Что теперь? Один заорал, толпу растя. Второму прибавился третий, четвертый. Смяли старушонку. Она, крестясь, что-то кричала про черта.
И когда, ощетинив в лицо усища-веники, толпа навалилась, огромная, злая, я стал на четвереньки и залаял: Гав! гав! гав!
1915
Великолепные нелепости
Бросьте! Конечно, это не смерть. Чего ей ради ходить по крепости? Как вам не стыдно верить нелепости?!
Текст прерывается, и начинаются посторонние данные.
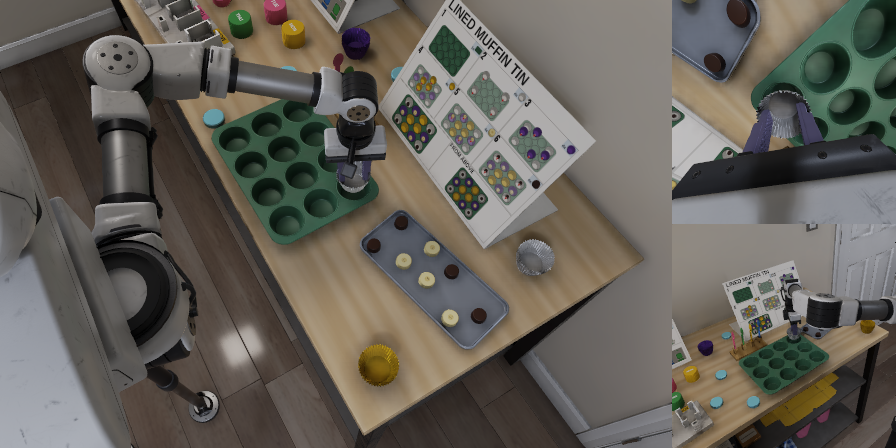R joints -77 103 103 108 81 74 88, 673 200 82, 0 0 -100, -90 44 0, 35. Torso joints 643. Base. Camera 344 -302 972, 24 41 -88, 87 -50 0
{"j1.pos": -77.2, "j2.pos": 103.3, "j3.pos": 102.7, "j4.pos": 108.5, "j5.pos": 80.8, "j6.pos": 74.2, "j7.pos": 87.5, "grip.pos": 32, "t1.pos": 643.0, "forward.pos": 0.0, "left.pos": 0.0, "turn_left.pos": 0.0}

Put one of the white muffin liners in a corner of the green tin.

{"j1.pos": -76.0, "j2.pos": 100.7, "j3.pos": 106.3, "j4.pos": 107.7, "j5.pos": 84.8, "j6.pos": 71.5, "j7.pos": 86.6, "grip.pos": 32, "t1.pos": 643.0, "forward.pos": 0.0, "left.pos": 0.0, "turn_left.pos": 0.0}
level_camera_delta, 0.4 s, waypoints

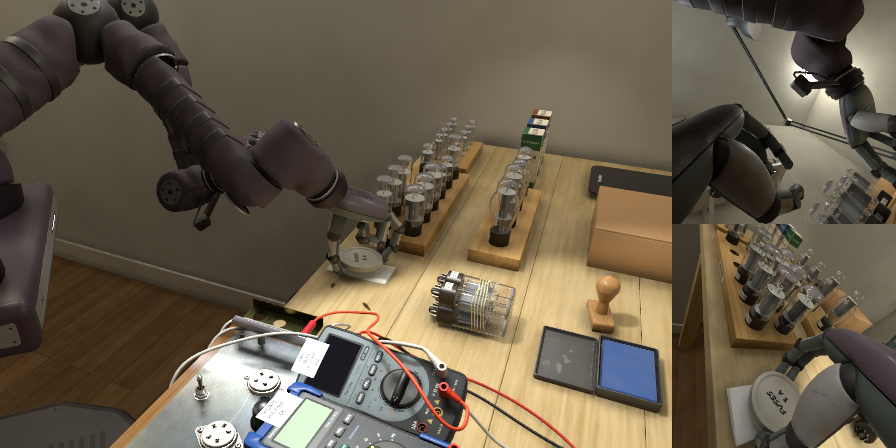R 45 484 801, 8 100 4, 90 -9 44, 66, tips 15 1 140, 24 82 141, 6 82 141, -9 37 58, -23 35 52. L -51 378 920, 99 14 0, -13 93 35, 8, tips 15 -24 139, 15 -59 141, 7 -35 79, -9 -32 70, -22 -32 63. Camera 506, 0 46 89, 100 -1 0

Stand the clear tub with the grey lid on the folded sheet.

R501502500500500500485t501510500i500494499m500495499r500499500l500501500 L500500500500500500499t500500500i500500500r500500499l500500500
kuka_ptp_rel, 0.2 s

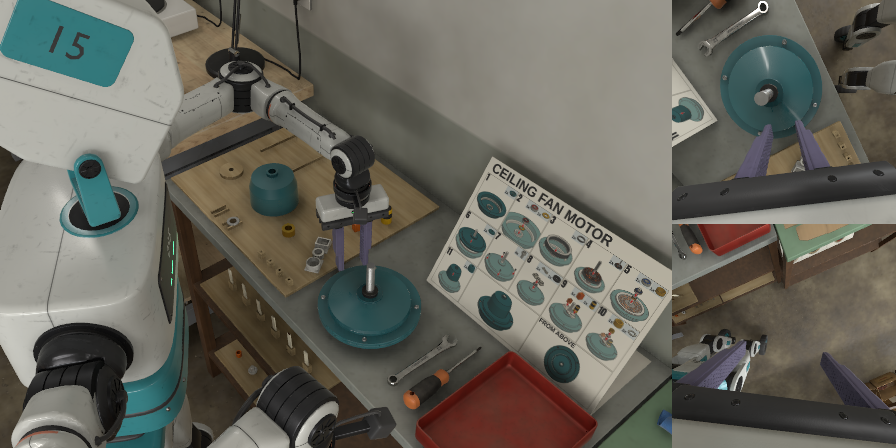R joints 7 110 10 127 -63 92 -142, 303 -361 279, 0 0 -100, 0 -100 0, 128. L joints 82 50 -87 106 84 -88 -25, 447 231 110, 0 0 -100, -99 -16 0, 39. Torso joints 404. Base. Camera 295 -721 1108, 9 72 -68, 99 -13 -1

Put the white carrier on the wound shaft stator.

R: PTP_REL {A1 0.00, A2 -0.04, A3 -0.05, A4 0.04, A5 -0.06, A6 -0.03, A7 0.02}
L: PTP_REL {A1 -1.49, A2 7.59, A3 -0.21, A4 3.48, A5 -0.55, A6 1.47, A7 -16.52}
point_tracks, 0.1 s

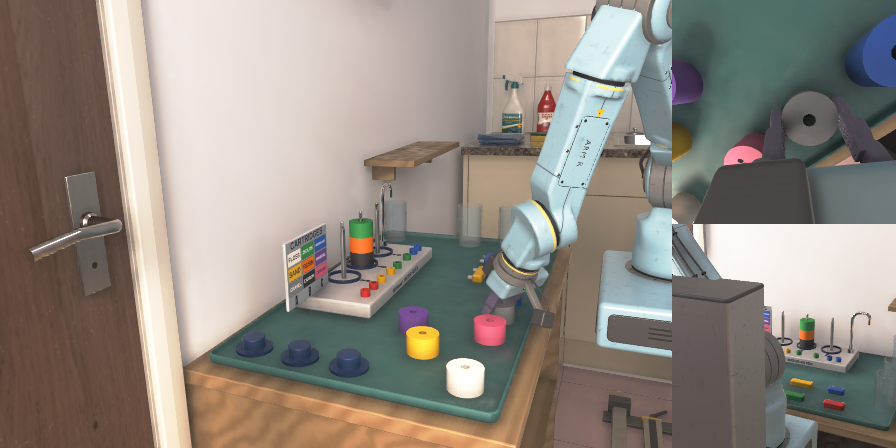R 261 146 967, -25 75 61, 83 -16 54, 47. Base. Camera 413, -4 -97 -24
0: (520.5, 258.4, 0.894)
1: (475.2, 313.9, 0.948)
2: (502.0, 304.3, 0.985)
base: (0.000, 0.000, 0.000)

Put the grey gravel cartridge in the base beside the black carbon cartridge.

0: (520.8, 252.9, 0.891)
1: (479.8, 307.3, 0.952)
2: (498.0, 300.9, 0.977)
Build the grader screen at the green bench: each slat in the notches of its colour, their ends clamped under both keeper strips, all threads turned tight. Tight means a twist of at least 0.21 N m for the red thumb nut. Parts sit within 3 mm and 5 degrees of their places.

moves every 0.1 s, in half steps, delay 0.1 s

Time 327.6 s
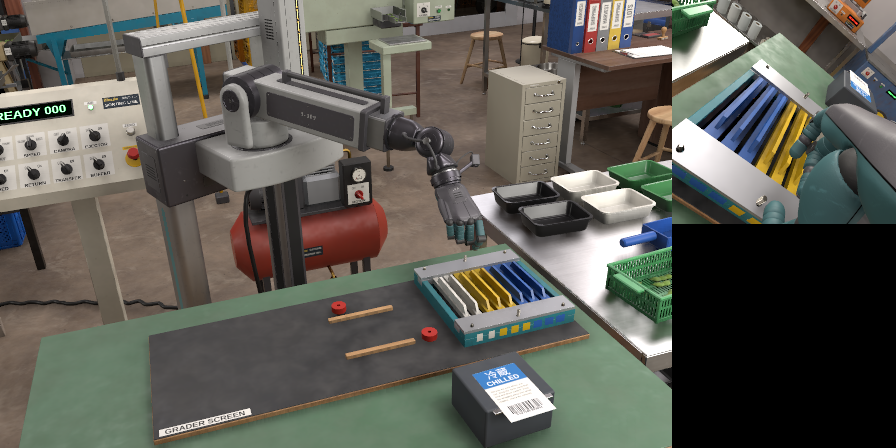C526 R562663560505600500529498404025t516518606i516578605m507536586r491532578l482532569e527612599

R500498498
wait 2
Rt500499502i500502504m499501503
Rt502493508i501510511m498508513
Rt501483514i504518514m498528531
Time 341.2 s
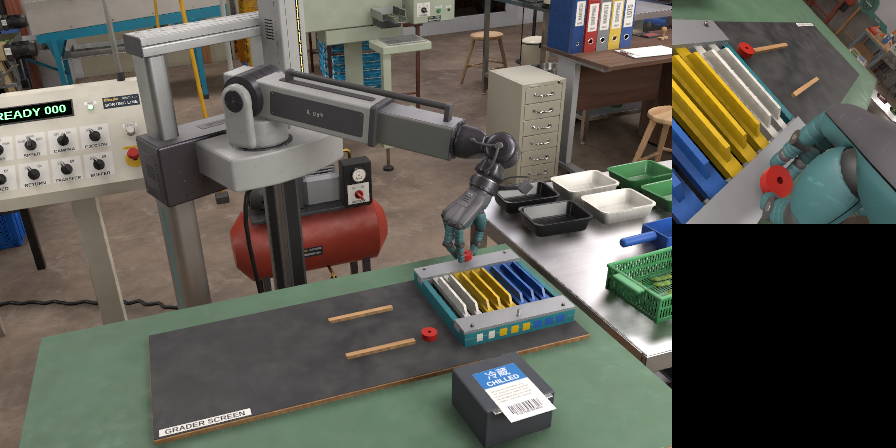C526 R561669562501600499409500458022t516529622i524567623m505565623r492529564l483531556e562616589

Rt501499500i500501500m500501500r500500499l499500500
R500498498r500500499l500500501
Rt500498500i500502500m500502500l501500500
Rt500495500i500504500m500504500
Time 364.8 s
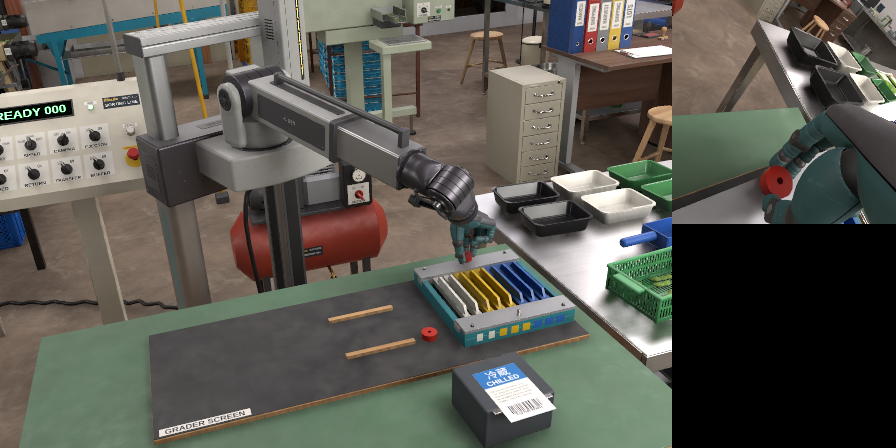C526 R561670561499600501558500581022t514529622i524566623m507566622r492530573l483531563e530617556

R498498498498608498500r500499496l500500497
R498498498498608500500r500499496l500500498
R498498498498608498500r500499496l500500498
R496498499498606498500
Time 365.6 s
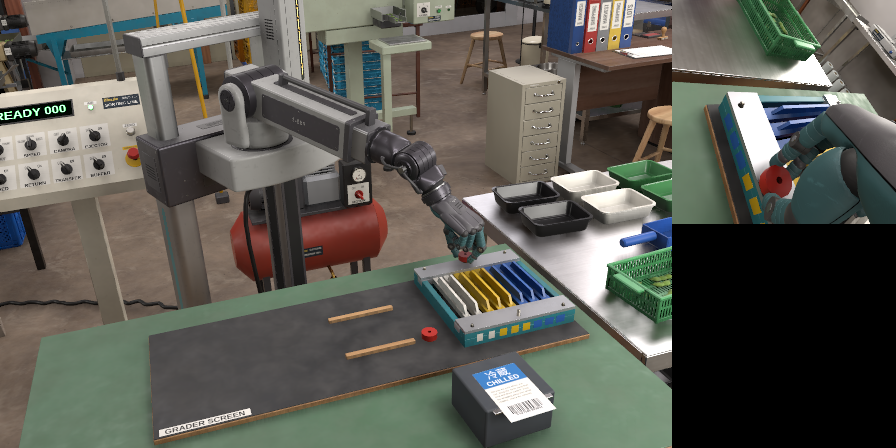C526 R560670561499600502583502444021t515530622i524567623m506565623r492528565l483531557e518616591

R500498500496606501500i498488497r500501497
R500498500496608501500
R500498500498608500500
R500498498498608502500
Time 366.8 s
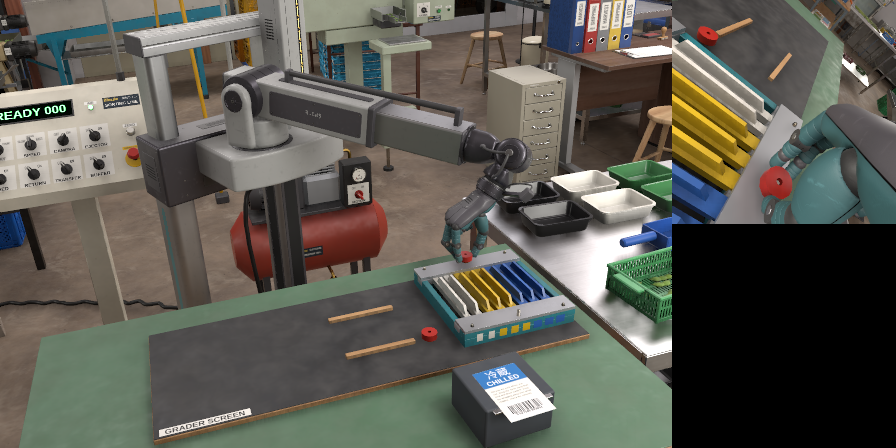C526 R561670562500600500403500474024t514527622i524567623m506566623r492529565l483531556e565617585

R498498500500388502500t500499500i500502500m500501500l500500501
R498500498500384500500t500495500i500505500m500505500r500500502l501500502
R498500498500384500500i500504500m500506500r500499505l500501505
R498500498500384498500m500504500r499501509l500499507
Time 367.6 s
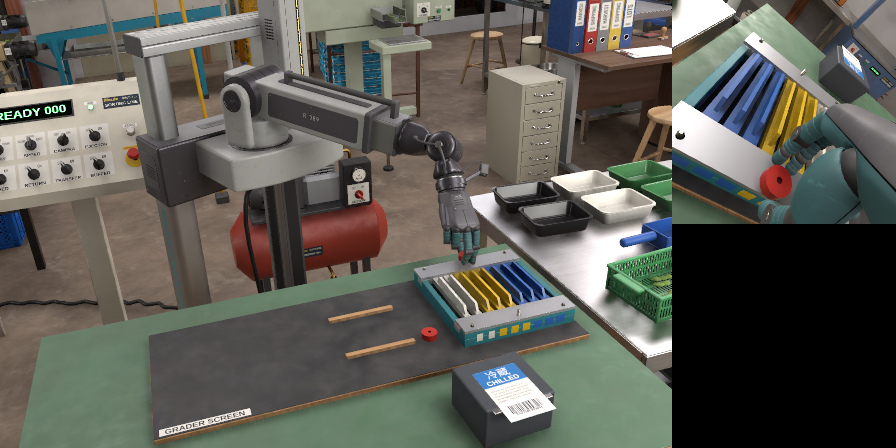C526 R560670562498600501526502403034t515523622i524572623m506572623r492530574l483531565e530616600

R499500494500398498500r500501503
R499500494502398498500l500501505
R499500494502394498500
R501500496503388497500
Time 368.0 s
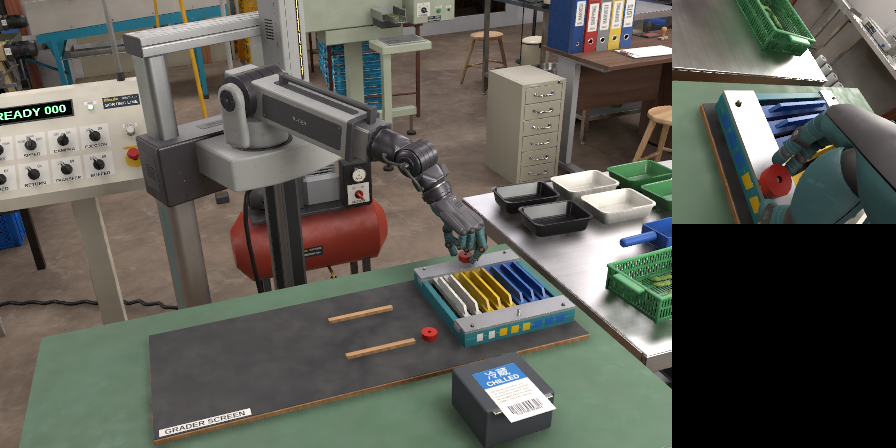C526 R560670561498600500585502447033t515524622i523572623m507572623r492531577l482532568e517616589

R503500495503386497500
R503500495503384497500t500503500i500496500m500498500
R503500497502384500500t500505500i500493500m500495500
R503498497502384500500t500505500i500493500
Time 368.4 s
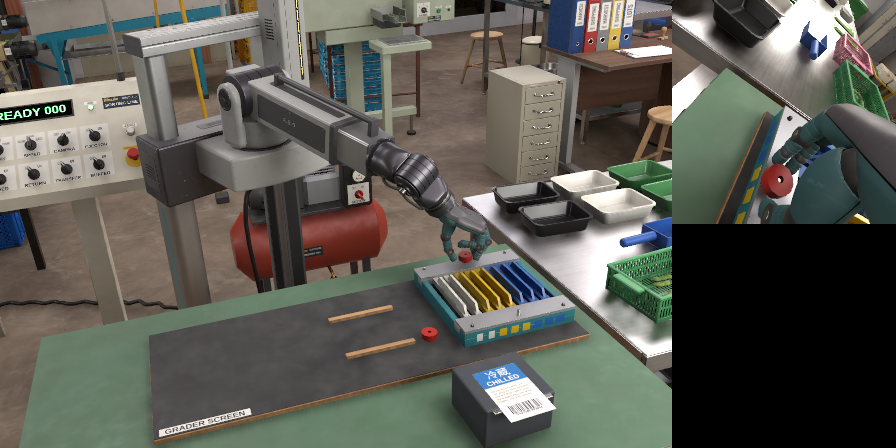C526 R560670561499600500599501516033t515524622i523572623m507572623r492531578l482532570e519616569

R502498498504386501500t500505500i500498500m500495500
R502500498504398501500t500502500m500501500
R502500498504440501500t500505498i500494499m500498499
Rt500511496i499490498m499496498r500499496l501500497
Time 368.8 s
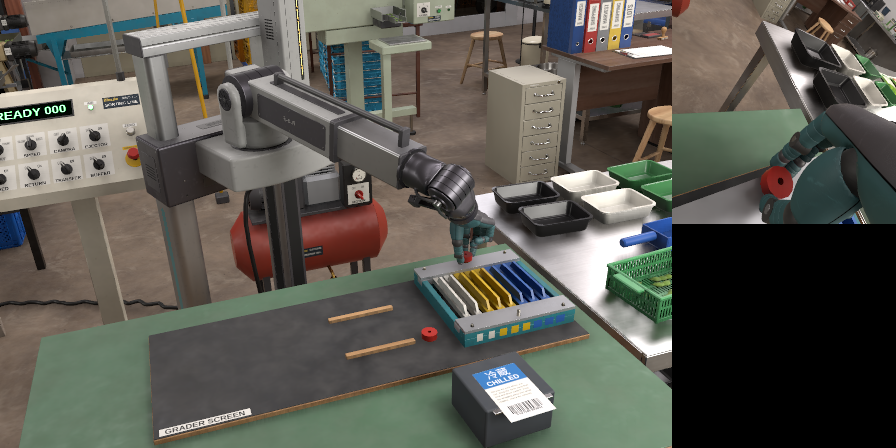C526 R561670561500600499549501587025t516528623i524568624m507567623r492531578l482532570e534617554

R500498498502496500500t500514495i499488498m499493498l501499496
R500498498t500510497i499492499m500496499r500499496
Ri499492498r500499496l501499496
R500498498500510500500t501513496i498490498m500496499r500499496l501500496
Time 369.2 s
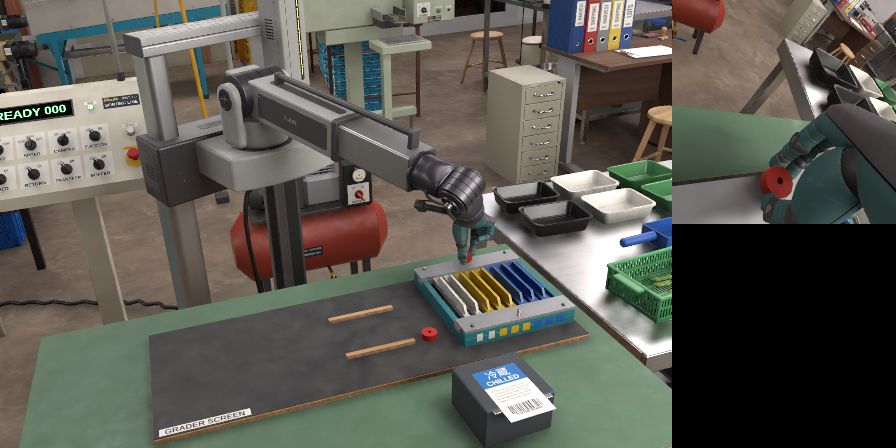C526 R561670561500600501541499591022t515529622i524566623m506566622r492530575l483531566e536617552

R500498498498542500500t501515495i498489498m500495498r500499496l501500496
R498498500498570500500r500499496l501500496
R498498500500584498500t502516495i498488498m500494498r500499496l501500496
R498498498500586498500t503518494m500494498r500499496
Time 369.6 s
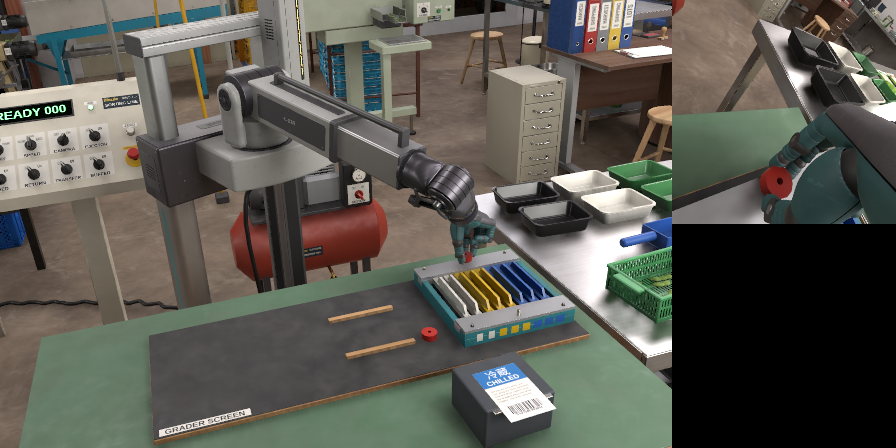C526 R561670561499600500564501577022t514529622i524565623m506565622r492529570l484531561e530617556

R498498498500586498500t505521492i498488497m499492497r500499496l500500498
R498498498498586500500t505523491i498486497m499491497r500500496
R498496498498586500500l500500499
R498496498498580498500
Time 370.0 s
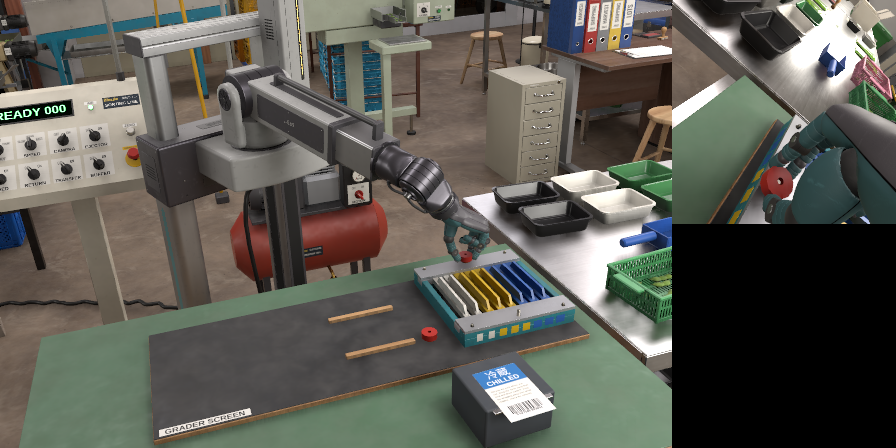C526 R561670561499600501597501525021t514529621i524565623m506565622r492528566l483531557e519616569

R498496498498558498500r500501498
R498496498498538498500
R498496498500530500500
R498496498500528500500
Просто именинник устроил карнавал, выдумал для шума стрельбу и тир, а сам, по-жабьи присев на вал, вымаргивается, как из мортир. Ласков хозяина бас, просто – похож на пушечный. И не от газа маска, а ради шутки игрушечной. Смотрите! Небо мерить выбежала ракета. Разве так красиво смерть бежала б в небе паркета! Ах, не говорите: «Кровь из раны». Это – дико! Просто и́збранных из бранных одаривали гвоздикой. Как же иначе? Мозг не хочет понять и не может: у пушечных шей если не целоваться, то – для чего же обвиты руки траншей? Никто не убит! Просто – не выстоял. Лег от Сены до Рейна. Оттого что цветет, одуряет желтолистая на клумбах из убитых гангрена. Не убиты, нет же, нет! Все они встанут просто — вот так, вернутся и, улыбаясь, расскажут жене, какой хозяин весельчак и чудак. Скажут: не было ни ядр, ни фугасов и, конечно же, не было крепости! Просто именинник выдумал массу каких-то великолепных нелепостей!
1915
Гимн взятке
Пришли и славословим покорненько тебя, дорогая взятка, все здесь, от младшего дворника до того, кто в золото заткан.
Всех, кто за нашей десницей посмеет с укором глаза́ весть, мы так, как им и не снится, накажем мерзавцев за зависть.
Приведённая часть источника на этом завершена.